Agora o que convinha, já que o sentimento da realidade lhe voltava, agora que estava senhor de todas as suas faculdades, e via claramente as coisas e os homens, era exigir dos tapuios do Sapucaia o cumprimento da promessa de o levarem ao Porto dos Mundurucus, ou, ao menos, ao Rosarinho, onde lhe parecia existir uma aldeia dirigida pelos padres da Companhia.

Sentia-se forte, confiante, com a idéia de cumprir a resolução heróica que tomara em Silves, realizando a missão aos mundurucus, depois de tantos acidentes e perigos, e na sua cabeça ainda fraca o entusiasmo exaltara-lhe a imaginação, evocando os mesmos sentimentos e idéias que o tinham trazido àquelas paragens longínquas.

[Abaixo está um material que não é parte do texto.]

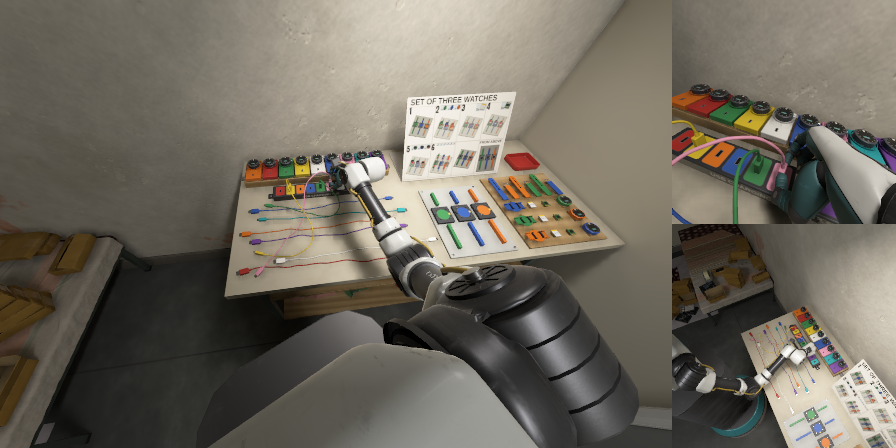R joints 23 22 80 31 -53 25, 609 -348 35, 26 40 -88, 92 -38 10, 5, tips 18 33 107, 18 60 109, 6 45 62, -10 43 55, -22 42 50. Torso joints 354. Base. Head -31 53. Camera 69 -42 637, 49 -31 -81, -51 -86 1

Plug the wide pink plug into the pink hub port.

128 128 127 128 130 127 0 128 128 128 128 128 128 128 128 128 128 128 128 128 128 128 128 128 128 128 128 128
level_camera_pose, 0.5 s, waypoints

O fio das suas idéias foi cortado pela aparição do Felisberto na abertura da porta:

- Agora está melhor?

Estava melhor, sim, estava quase bom. Apenas lhe restava um peso na cabeça e alguma debilidade, devida provavelmente à dieta. Com um dia de alimentação mais forte, estaria pronto para seguir viagem, e esperava que Felisberto não lhe faltaria à promessa de o mandar conduzir ao porto dos Mundurucus ou ao Rosarinho, conforme fosse mais cômodo.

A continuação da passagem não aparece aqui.